Economic Importance (Back to Top)
Since adults visit flowers for nectar, it is possible that cuckoo bees have some involvement in pollination. However, their distinct lack of pollen-gathering structures and behavior probably renders them relatively poor pollinators. Hosts of Nomada species gather pollen and therefore are likely pollinators. However, kleptoparasites are a natural part of the ecosystem and there is no evidence that cuckoo bees are a major threat to pollinator populations. Focus on the preservation of pollinator populations should instead be directed at mitigating damage from more impactful drivers, including habitat loss and fragmentation, climate change, invasive species, pathogens, and pesticides (Potts et al. 2010).

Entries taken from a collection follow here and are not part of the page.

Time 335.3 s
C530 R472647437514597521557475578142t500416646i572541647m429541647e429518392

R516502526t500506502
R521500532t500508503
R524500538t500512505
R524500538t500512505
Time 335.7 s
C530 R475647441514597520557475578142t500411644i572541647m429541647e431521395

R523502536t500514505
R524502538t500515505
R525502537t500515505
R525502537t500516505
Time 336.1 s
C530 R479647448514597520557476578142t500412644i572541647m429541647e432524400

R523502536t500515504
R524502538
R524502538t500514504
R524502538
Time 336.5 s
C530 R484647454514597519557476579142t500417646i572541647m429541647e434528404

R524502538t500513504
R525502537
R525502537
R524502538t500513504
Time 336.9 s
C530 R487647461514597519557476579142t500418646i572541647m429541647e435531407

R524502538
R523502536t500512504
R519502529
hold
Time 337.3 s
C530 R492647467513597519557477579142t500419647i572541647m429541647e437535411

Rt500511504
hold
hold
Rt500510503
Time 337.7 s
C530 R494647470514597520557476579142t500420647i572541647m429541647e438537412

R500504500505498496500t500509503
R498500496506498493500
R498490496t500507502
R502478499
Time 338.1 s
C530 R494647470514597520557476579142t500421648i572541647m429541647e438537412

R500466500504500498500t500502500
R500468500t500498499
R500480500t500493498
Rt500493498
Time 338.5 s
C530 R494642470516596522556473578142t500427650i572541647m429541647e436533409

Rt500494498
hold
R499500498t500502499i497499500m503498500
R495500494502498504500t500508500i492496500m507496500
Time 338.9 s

Selected References (Back to Top)
- Adams LD, Buchmann S, Howell AD, Tsang, J. 2010. A study of insect pollinators associated with DoD TER-S flowering plants, including identification of habitat types where they co-occur by military installation in the southeastern United States. Department of Defense Legacy Resource Management Program. Project # 09-391.
- Cane JH. 1983. Olfactory evaluation of Andrena host nest suitability by kleptoparasitic Nomada bees (Hymenoptera: Apoidea). Animal Behavior 31: 138-144.
- Deyrup M, Edirisinghe J, Norden B. 2002. The diversity and floral hosts of bees at the Archbold Biological Station, Florida (Hymenoptera: Apoidea). Insecta Mundi 16: 87-120.
- Droege S, Rightmyer MG, Sheffield CS, Brady SG. 2010. New synonymies in the bee genus Nomada from North America. Zootaxa 2661: 1-32.
- Eickwort GC. 1981. Aspects of the nesting biology of five Nearctic species of Agapostemon (Hymenoptera: Halictidae). Journal of the Kansas Entomological Society. 54: 337-351.
- Emery C. 1909. Über den Ursprung der dulotischen, parasitischen und myrmekophilen Ameisen. Biologisches Centralblatt 29: 352-362.
- Hall HG, Ascher JS. 2010. Survey of bees (Hymenoptera: Apoidea: Anthophila) in natural areas of Alachua County in north-central Florida. Florida Entomologist 93: 609-629.
- Michener CD. 2000. The Bees of the World: Second Edition. Baltimore: The Johns Hopkins University Press.
- Potts SG, Biesmeijer JC, Kremen C, Neumann P, Schweiger O, Kunin WE. 2010. Global pollinator declines: Trends, impacts and drivers. Trends in Ecology and Evolution 25: 345-353.
- Tengö J, Bergström G. 1977. Cleptoparasitism and odor mimetism in bees: Do Nomada males imitate odor of Andrena females? Science 196: 1117-1119.